Когда мы вышли из домика, солнце закатывалось -- холодное, желтое, словно отштампованное из бронзы, оно остановилось, напоровшись на верхушки темных высоких елей. Гарнизон наш, зажатый тайгой, походил скорее на строительную площадку: штабеля досок, кучи шифера, разбросанные мотки колючей проволоки, земля, развороченная гусеницами тягачей и колесами машин. Свежий морозец успел прихватить хрустящей корочкой грязь, светлые льдистые лучики побежали по мутной воде, заполнявшей глубокие колеи. Сразу за офицерскими домиками в сумеречной тишине векового ельника стыл смерзшийся синеватый снег, будто тощие бурты слежавшейся соли. Перед домиками тянулся, отливая желтизной свежих досок, сарай с десятком дверец. Чуть дальше --казарма; в стороне, перед складом, высилась недостроенная водонапорная башня. Крышу ее точно срубили одним взмахом сабли -- красная, островерхая, она валялась у подножия башни.
Казалось, тайга не очень охотно уступила людям эту небольшую площадку длиной в полкилометра, а шириной и того меньше -- дальше деревья встали неприступной стеной...
Я водил Наташку по городку, рассказывал ей обо всем я невольно старался приукрасить неказистую картину.
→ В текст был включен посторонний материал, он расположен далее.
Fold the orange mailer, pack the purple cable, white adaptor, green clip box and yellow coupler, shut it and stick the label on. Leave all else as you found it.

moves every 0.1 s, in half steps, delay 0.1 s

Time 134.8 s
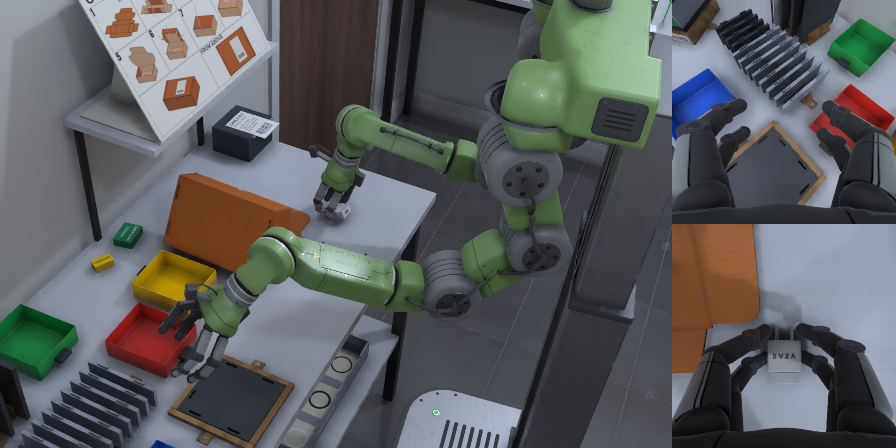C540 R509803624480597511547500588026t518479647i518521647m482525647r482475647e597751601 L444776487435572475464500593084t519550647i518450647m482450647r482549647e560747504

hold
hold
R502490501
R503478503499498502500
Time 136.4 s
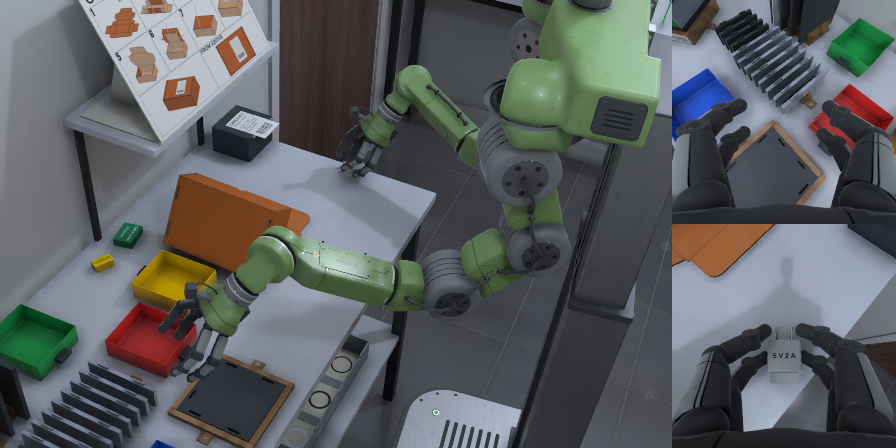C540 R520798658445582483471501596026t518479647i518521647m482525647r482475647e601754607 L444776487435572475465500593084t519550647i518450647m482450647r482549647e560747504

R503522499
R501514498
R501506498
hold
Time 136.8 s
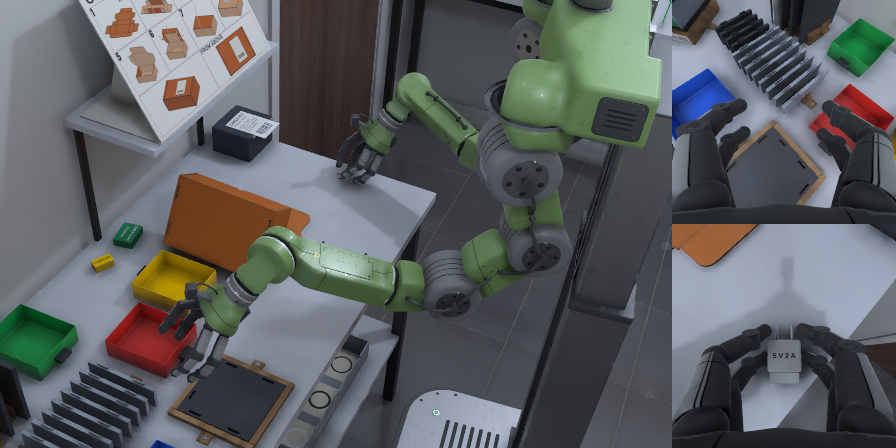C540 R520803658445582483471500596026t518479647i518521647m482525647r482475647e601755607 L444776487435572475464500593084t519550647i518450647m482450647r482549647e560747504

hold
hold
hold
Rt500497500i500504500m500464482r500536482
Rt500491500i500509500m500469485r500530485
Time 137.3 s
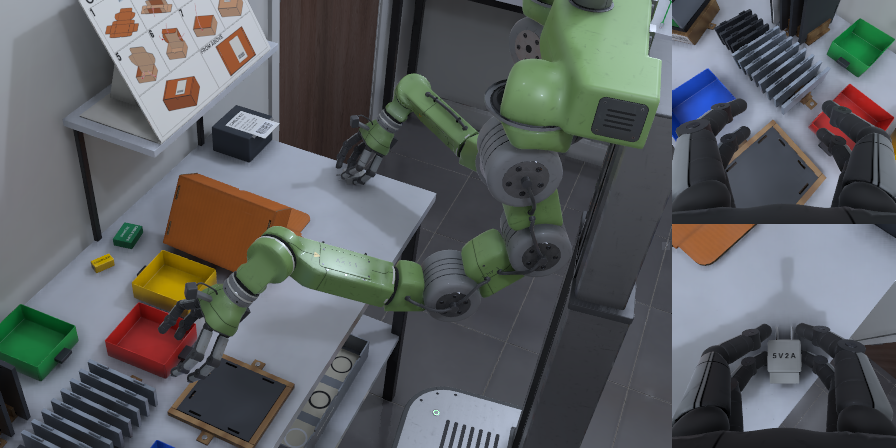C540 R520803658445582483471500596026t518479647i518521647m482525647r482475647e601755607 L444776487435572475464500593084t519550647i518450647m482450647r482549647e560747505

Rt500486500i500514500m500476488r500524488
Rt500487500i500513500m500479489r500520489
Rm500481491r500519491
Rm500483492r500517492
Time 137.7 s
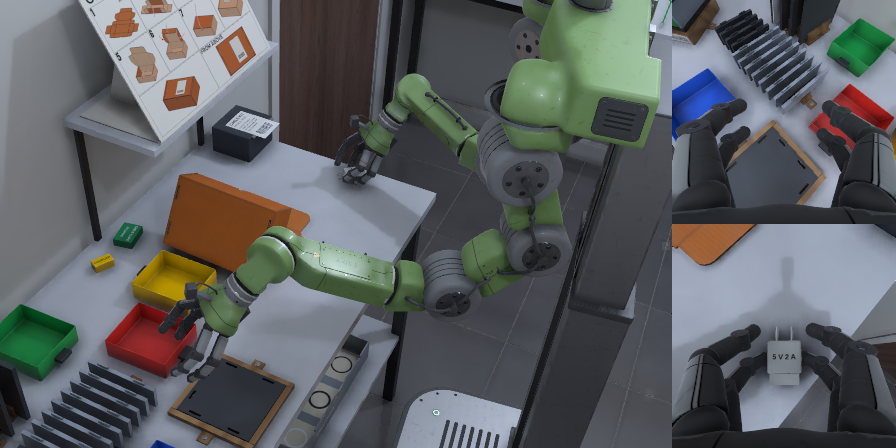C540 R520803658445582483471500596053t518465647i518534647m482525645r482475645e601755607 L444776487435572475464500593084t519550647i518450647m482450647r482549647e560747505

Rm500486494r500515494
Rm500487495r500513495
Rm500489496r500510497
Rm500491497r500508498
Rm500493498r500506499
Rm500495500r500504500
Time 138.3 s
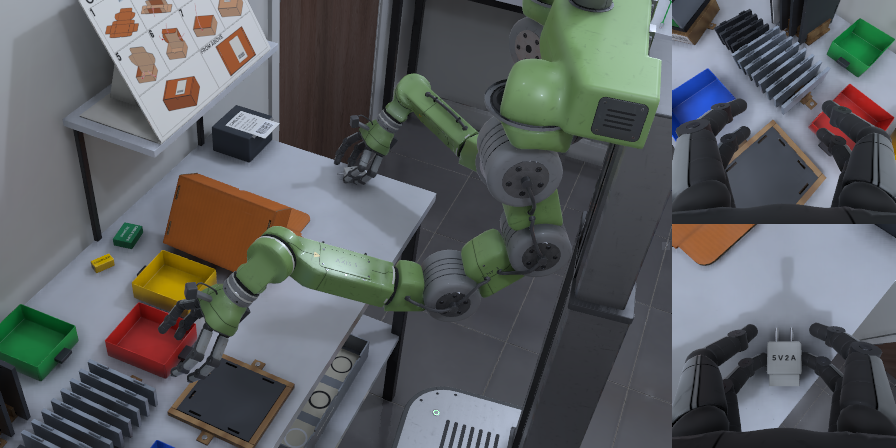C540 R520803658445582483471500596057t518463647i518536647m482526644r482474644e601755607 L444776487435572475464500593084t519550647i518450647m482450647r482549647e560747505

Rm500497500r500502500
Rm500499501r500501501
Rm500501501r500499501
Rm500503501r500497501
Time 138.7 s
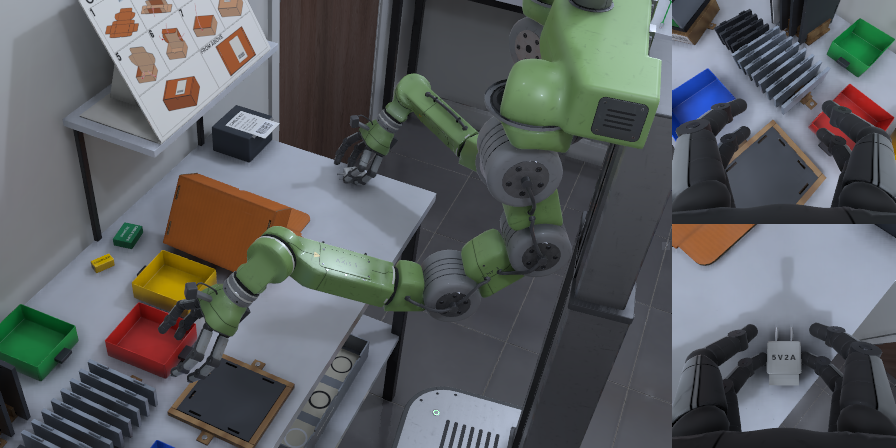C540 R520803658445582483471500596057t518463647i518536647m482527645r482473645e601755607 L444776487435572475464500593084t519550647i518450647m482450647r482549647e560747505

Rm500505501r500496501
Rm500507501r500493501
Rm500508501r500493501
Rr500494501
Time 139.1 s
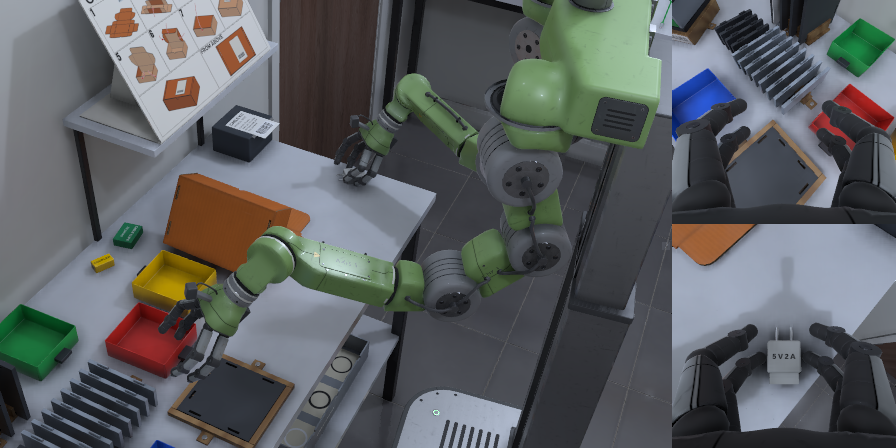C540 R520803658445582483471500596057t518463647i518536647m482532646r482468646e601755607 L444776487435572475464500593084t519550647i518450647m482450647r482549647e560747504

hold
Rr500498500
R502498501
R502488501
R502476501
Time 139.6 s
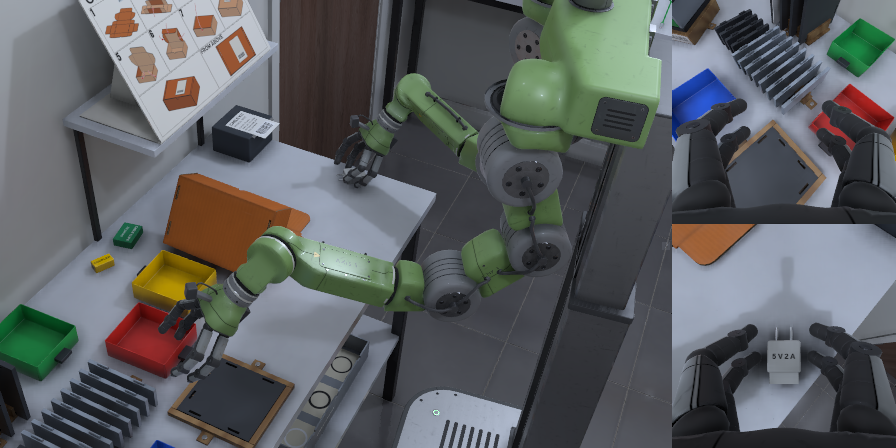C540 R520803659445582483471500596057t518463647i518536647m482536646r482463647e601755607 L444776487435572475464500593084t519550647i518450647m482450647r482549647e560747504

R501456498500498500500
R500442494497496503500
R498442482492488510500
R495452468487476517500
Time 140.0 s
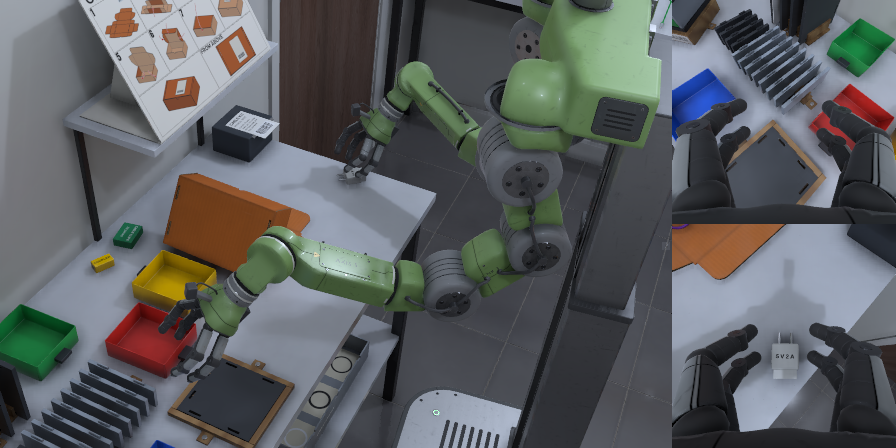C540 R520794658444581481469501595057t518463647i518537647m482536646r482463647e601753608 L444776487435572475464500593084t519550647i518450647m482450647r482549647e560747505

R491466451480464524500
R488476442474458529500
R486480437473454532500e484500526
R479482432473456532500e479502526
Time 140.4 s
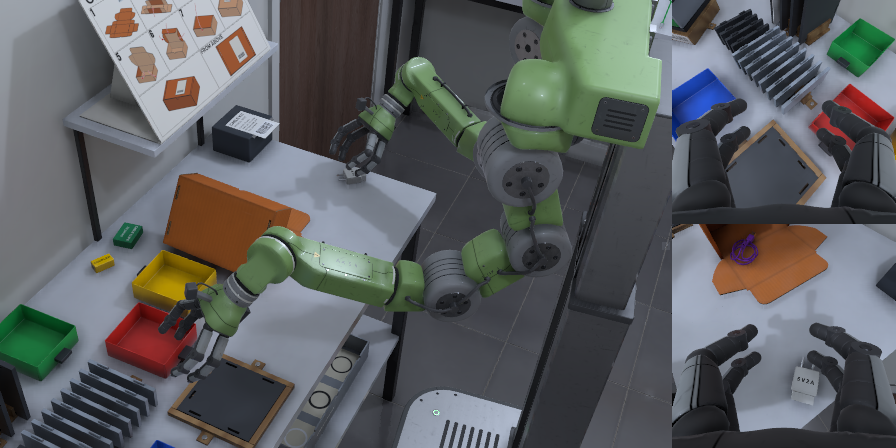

Офицеры, изредка проходившие к домикам, солдаты, толпившиеся у казармы, с любопытством поглядывали в нашу сторону. Наташка в своих белых ботиках, полосатом пальто, в модной шляпке выглядела необычно для "медвежьей берлоги": жены офицеров здесь одеваются проще, практичнее.
Мы вышли к редкому молодому осиннику, за ним открылась наша позиция. Над головой уже разливалась ровная вечерняя синева. Молчаливая, пугающая и вместе с тем какая-то неспокойная тишина окутала в сотне метров тайгу, ее сырое, зябкое дыхание пощипывало лицо.
Наташка неожиданно остановилась, оторопело прижалась ко мне:
-- Костя, что это такое? Ракеты? Они стрелять будут?
Сейчас и я увидел стремительно вздыбленные в небо ракеты. Открытые, без чехлов, они медленно, будто с сознанием своей силы, поднимались на невидимых, скрытых в окопах установках. В вечернем свете вытянутые тела ракет с дымчато-темным отливом казались вычеканенными из серебра. С тем же спокойствием, возвышаясь над их острыми носами, вращалась антенна станции. Она походила на перевернутую набок букву "Т".
Меня развеселил Наташкин испуг.
-- Не бойся, стрелять не будут!
Она, видно, не поверила.
-- Но они поворачиваются! Прицеливаются!
-- Да нет же, Наташа! -- Я взглянул на часы. -- Сейчас как раз сменяются дежурные расчеты, они проверяют совместную работу станции и пусковых установок.
Не впервые мне приходилось видеть ракеты. Они для меня были привычными, как привычны для человека постоянно окружающие его вещи. Но и я остановился, завороженный внушительным зрелищем. На миг даже почудилось: вот сейчас они с дымом, пламенем и грохотом сорвутся с установок, взмоют в вечернее небо... Наташка застыла в молчании, рука ее, лежавшая в моей, вздрогнула. Возможно, и ее воображение нарисовало ту же картину. Очень хорошо, что она увидела ракеты, пусть поймет, что они значат, какую силу таят в себе; она должна смотреть на них твоими глазами, Перваков!
-- Вот это и есть наша чудо-техника, Наташа!
Когда я обернулся к ней, она посмотрела на меня с оттенком ревности, тихо сказала:
-- А ты влюблен, Костя, в свое чудо без остатка...
-- Есть еще кто-то, в кого я влюблен не меньше! -- рассмеявшись, прижал ее к себе.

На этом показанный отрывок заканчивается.